Wrangler Doodles, green.

Building a Better World through Technology

co-founder Mozilla

( from the LizardWrangling Archive )

Category: Mozilla

  • Celebrating 15 Years of a Better Web

    On March 31, Mozilla turned 15 years old. In these years, something radical has happened: the Web has become an everyday presence in the lives of billions of people. It’s made their lives better. Mozilla was a big part of this.

    Looking back, Mozilla’s plan was as radical as the Web itself: use open source and community to simultaneously create great software and build openness into the key technologies of the Internet itself. This was something commercial vendors weren’t doing and could not do. A non-profit, community-driven organization like Mozilla was needed to step up to the challenge.

    In our first phase, Mozilla brought competition, choice and empowerment to the World Wide Web on the desktop. We did this by bringing a phenomenally better experience to hundreds of millions of people with Firefox. At the same time, we used Firefox to drive openness and opportunity across the whole Web ecosystem — open source, open standards, open development process for Firefox, and the ability for people everywhere to participate in creating Firefox, in tuning it to fit their local environments, in customizing and extending it to fit their needs, all on their own terms and without needing permission from Mozilla or anyone else.

    We did these things by cracking open the closed, tightly-integrated set of software, hardware and related services provided by Microsoft, the commercial Internet giant of its time.

    The result: over a decade of creativity, innovation and increased competition on the Web. Mozilla has helped shift the center of gravity to a Web that’s more open — that gives more people the opportunity to create and enjoy the Web on *their* terms. The “open” way of thinking has spread to a range of other activities, from open data to open government to open science. More importantly: billions of people experience the openness of the Web every day as they create, connect and invent in ways that reflect their goals and dreams, without needing the permission of a few commercial organizations.

    In the coming era both the opportunities and threats to the Web are just as big as they were 15 years ago. As the role of data grows and device capabilities expand, the Internet will become an even more central part of our lives. The need for individuals to have some control over how this works and what we experience is fundamental. Mozilla can — and must — play a key role again. We have the vision, the products and the technology to do this. We know how to enable people to participate, both by contributing to our specific activities and coming up with their own ideas that advance the bigger cause of enriching the Web.

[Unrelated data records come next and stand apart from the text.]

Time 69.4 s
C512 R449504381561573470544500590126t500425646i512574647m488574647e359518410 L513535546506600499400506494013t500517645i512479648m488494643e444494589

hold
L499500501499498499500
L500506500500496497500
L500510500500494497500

    It’s an exciting time for Mozilla and the Web. Another two billion people will join the Internet community in the coming years. It’s critical that these people all have access to the openness and empowerment that the Web has brought to date. The browser is a necessary piece of making sure this happens; yet we need to do more.

    One part of “doing more” is Firefox OS, a completely new mobile device ecosystem that brings openness and the freedom for individuals to create and enjoy the Web on their own terms, enables new kinds of competition across the ecosystem, and brings new opportunities for locally-tailored content to be created, organized and consumed.

    We’re also building the Mozilla Webmaker program. Webmaker will give people the tools and skills they need to move from being consumers to being co-creators of their online experiences. It will also provide an umbrella for people who want to teach others how to tap into the full power of the Web. Finally, we’re re-focusing our efforts to better support local communities as they grow and organize.

    Let’s enjoy our history.  But let’s also celebrate by thinking what great things we can make happen for the future. The world needs Mozilla. Mozilla has been key to getting us where we are and it’s key to getting us where we want to be.

  • Mozilla Summit

    Mozilla contributors participate from all over the globe. We participate in ones and twos from home. In Internet cafes and hacker spaces and university buildings. In Mozilla spaces with large concentrations of peers. In every continent, including Antarctica. Our participation structure is distributed, decentralized and highly individualized. In this way we represent the Web. We’re also human beings, of course, and we *love* to get together. It’s fun, it allows us to get to know each other, and to exchange the high-bandwidth ideas that face-to-face provides. And it helps us develop a shared understanding of what we are doing.

    This year we’re going to gather as many key contributors as we can at the same time for the 2013 Mozilla Summit. The Summit will be open to about 1,000 Mozilla volunteers and all 900 or so of our employees. This will be the first time since 2010 that key volunteers and all Mozilla employees will have the opportunity to gather together and to work face to face. We expect this to be very exciting.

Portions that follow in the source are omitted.